Rama menatap foto itu, matanya melebar. Wajahnya seketika berubah pucat, semua warna seolah terkuras dari wajahnya. Ia terdiam, kaku, tak mampu mengucapkan sepatah kata pun. Ekspresinya menunjukkan rasa bersalah yang teramat dalam, seolah ia baru saja tertangkap basah dengan sebuah rahasia besar yang telah lama ia pendam. Ia menutup pintu ruangannya, mengajak Senja masuk, menutup rapat dunia luar dari mereka.
"Duduk, Senja," perintah Rama, suaranya berat, nyaris berbisik. Ia menarik napas dalam-dalam, menghela napas panjang, seolah mengumpulkan setiap sisa keberaniannya. Ia menatap Senja dengan tatapan yang penuh penyesalan, matanya berkaca-kaca.
"Aku... aku harus jujur padamu, Senja." Rama memulai, suaranya serak. Ia menunduk, tak sanggup menatap mata Senja yang menuntut jawaban. "Wanita di foto itu... dia ibuku. Ibu kandung kita." Rama mengangkat kepalanya, menatap Senja dengan mata merah. "Dan pria ini... dia adalah ayahku. Ayah kandungku."
Dunia Senja runtuh saat itu juga. Sebuah pukulan telak yang menghantam jiwanya hingga ke dasar. Rama adalah kakaknya, putra dari ibunya, dari hubungan terlarang. Air matanya tak terbendung, mengalir deras di pipinya.
Rama melanjutkan ceritanya, suaranya bergetar menahan tangis. "Ayah kandungku... dulu dia sudah punya istri. Tapi istrinya tidak bisa punya anak laki-laki. Jadi dia... dia menjalin hubungan dengan ibumu. Ibuku... dia menginginkan keluarga, dan dia percaya akan dinikahi. Dia hamil, melahirkanku." Rama terdiam, seolah kembali ke masa lalu yang menyakitkan. "Tapi kemudian istri pertama ayahku mengetahui semuanya. Ibuku diusir, dan aku... aku diasuh sebagai anaknya oleh ayahku dan istri sahnya. Ibuku... dia pergi. Aku tidak tahu apa yang terjadi padanya setelah itu, selama setahun penuh."

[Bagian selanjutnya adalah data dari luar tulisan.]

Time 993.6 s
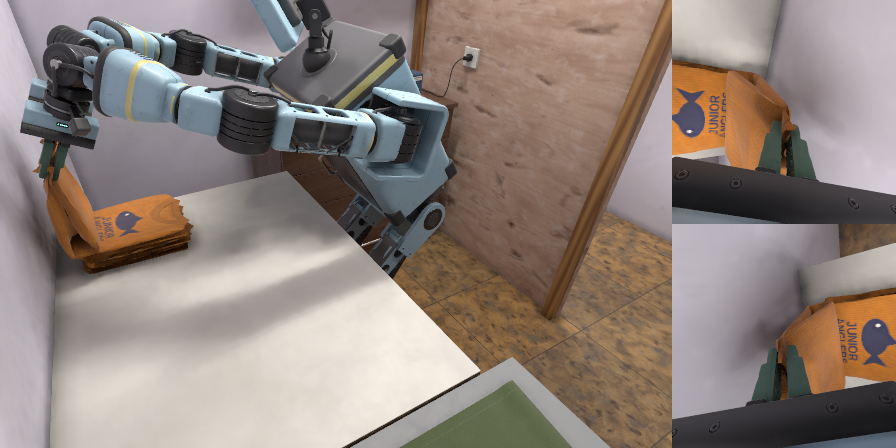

Rama mengangkat kepalanya, menatap Senja dengan mata merah dan penuh penyesalan. "Sekitar satu tahun kemudian, ibuku bertemu ayahmu, Senja. Ayahmu yang sedang sakit itu. Ayahmu... ayahmu menerimanya apa adanya. Mereka menikah. Lalu lahirlah kamu... dan Jingga." Rama menarik napas dalam. "Ibuku tidak pernah memberitahuku bahwa aku punya adik. Dia ingin melindungimu dari masa lalu yang kelam ini, dari aib keluarganya. Aku... aku baru tahu kamu ada saat aku mencari informasi tentang ibuku setelah dia meninggal. Aku melihat fotomu bersama ibuku, dan kemiripanmu denganku, juga dengan ibuku, membuatku penasaran. Aku mulai mencari tahu, sampai akhirnya aku tahu tentang dirimu. Aku tahu kamu ada, adikku."
"Aku mendekatimu, Senja, bukan karena... bukan karena perasaan romantis seperti dulu," kata Rama, suaranya penuh ketulusan yang putus asa. "Aku mendekatimu karena aku ingin menebus dosa. Menebus kesalahan ayahku yang telah menyakiti ibuku, dan ingin membantu adikku. Kamu. Ini cara aku menebus dosa. Aku ingin memastikan kamu dan keluargamu baik-baik saja. Aku ingin menjadi kakak yang baik bagimu, Senja. Aku bersumpah, ini tulus."
Ruangan terasa sesak oleh pengakuan itu. Senja merasakan pening yang luar biasa. Antara marah, bingung, dan mencoba memahami niat Rama. Hatinya tercabik-cabik. Ia memiliki kakak kandung seibu, dari ibunya. Ini semua terlalu banyak. Konflik batin yang luar biasa muncul, berputar-putar di kepalanya. Kakak kandung? Dia adalah Rama, kakak kelasnya yang kini menawarkan masa depan cemerlang, dan sekaligus... saudaranya. Kenyataan ini mengubah segalanya.
Identitas Rama yang sesungguhnya telah terkuak, menciptakan dilema baru bagi Senja. Bagaimana ia akan menerima kenyataan ini, yang menghancurkan sebagian dari identitasnya? Dan bagaimana hal ini akan memengaruhi hubungannya dengan Awan, yang jauh di Jakarta, tidak tahu apa-apa tentang badai yang baru saja menerpa Senja?